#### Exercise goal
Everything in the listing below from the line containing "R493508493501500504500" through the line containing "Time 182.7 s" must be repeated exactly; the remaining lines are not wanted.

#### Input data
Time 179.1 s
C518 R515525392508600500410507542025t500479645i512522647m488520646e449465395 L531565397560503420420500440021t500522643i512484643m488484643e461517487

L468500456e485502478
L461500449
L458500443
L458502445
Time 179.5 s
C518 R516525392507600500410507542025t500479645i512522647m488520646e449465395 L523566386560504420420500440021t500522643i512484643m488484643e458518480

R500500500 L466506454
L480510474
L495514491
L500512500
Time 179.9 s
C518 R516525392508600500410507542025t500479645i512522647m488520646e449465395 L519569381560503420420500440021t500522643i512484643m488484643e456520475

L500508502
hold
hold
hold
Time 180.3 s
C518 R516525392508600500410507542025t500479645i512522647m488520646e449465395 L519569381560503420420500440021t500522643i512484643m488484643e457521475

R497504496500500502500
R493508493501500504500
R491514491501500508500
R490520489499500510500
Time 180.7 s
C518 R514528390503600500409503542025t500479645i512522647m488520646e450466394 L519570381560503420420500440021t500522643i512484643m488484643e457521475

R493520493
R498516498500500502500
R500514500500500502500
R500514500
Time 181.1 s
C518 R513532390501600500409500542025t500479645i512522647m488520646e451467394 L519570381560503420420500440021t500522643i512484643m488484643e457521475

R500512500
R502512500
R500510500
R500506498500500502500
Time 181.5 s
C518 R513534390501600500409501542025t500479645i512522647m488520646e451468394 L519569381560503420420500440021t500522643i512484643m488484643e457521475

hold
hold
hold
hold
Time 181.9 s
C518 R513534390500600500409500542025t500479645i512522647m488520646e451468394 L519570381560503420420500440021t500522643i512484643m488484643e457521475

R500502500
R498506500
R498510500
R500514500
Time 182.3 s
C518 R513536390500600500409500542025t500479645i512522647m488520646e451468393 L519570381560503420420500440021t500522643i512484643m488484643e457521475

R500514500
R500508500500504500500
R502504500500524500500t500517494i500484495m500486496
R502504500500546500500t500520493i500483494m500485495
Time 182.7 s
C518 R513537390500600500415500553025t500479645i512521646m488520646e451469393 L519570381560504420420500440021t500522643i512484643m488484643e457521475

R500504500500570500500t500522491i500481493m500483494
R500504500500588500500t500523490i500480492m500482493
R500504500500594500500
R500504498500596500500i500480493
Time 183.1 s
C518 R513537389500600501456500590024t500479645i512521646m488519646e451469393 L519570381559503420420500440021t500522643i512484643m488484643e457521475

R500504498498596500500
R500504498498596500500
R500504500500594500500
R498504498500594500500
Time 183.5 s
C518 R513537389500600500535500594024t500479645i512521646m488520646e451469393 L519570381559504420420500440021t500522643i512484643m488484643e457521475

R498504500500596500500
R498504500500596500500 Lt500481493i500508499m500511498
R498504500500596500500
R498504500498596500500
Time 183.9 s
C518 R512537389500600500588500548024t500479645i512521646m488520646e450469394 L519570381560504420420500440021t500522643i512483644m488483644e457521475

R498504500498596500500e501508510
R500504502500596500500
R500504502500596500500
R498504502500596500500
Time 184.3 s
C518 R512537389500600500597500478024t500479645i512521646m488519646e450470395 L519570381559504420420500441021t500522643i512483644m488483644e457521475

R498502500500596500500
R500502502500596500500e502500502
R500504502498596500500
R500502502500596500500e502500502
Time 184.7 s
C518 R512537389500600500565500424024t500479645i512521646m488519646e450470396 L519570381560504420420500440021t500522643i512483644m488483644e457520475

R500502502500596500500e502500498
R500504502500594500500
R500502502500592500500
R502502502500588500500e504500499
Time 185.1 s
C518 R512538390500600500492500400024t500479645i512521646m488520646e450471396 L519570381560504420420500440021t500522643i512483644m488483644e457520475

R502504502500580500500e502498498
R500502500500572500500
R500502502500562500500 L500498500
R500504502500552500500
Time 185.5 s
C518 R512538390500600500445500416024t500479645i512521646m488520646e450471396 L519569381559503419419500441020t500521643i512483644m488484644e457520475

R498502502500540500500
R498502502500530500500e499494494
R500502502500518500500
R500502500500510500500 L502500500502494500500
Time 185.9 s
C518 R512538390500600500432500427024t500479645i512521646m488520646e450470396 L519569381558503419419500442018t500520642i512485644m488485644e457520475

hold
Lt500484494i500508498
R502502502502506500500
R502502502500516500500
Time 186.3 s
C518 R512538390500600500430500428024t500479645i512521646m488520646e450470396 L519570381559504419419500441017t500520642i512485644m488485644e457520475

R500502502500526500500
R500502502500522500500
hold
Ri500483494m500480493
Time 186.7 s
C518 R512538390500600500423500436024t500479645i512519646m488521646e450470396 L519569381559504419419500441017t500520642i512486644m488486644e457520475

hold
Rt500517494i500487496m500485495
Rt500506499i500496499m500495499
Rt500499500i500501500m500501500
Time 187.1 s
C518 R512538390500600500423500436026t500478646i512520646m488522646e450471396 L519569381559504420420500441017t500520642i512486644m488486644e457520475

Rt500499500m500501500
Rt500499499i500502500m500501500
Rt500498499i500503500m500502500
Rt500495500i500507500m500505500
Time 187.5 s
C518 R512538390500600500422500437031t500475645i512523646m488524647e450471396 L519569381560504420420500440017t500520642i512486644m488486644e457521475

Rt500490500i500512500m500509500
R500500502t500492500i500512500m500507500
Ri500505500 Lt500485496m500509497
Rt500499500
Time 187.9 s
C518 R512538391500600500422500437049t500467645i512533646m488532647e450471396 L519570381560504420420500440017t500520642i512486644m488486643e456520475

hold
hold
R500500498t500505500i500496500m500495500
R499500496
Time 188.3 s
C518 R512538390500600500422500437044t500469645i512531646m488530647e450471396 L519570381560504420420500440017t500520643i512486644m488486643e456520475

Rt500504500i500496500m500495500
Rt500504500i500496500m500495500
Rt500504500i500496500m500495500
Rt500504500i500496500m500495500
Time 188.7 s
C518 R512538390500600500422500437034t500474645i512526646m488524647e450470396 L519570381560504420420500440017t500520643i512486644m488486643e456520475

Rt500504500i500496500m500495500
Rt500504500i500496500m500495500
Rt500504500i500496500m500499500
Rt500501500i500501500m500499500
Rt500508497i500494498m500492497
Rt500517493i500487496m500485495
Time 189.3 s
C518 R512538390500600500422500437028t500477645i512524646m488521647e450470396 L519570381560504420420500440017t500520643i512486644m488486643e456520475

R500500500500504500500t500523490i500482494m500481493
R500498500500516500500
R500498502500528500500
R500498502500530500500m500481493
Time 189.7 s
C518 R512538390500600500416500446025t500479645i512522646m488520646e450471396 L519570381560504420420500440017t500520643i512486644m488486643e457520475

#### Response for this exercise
R493508493501500504500
R491514491501500508500
R490520489499500510500
Time 180.7 s
C518 R514528390503600500409503542025t500479645i512522647m488520646e450466394 L519570381560503420420500440021t500522643i512484643m488484643e457521475

R493520493
R498516498500500502500
R500514500500500502500
R500514500
Time 181.1 s
C518 R513532390501600500409500542025t500479645i512522647m488520646e451467394 L519570381560503420420500440021t500522643i512484643m488484643e457521475

R500512500
R502512500
R500510500
R500506498500500502500
Time 181.5 s
C518 R513534390501600500409501542025t500479645i512522647m488520646e451468394 L519569381560503420420500440021t500522643i512484643m488484643e457521475

hold
hold
hold
hold
Time 181.9 s
C518 R513534390500600500409500542025t500479645i512522647m488520646e451468394 L519570381560503420420500440021t500522643i512484643m488484643e457521475

R500502500
R498506500
R498510500
R500514500
Time 182.3 s
C518 R513536390500600500409500542025t500479645i512522647m488520646e451468393 L519570381560503420420500440021t500522643i512484643m488484643e457521475

R500514500
R500508500500504500500
R502504500500524500500t500517494i500484495m500486496
R502504500500546500500t500520493i500483494m500485495
Time 182.7 s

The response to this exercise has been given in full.